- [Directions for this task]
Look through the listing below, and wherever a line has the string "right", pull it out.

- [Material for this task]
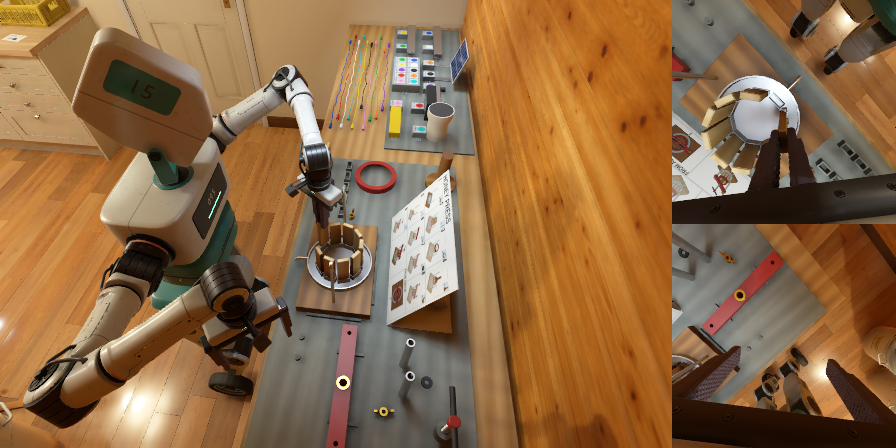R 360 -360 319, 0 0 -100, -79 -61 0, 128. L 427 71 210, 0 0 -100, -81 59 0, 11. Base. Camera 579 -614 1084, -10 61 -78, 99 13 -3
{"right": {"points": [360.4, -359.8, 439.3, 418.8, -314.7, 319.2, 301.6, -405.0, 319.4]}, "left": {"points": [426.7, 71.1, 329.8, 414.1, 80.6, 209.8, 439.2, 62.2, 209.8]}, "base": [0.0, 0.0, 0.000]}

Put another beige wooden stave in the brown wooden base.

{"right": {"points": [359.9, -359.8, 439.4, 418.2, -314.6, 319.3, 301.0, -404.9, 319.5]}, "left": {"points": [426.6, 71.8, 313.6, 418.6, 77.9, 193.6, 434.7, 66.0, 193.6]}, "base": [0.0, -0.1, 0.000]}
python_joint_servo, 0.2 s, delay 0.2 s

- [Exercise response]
{"right": {"points": [360.4, -359.8, 439.3, 418.8, -314.7, 319.2, 301.6, -405.0, 319.4]}, "left": {"points": [426.7, 71.1, 329.8, 414.1, 80.6, 209.8, 439.2, 62.2, 209.8]}, "base": [0.0, 0.0, 0.000]}
{"right": {"points": [359.9, -359.8, 439.4, 418.2, -314.6, 319.3, 301.0, -404.9, 319.5]}, "left": {"points": [426.6, 71.8, 313.6, 418.6, 77.9, 193.6, 434.7, 66.0, 193.6]}, "base": [0.0, -0.1, 0.000]}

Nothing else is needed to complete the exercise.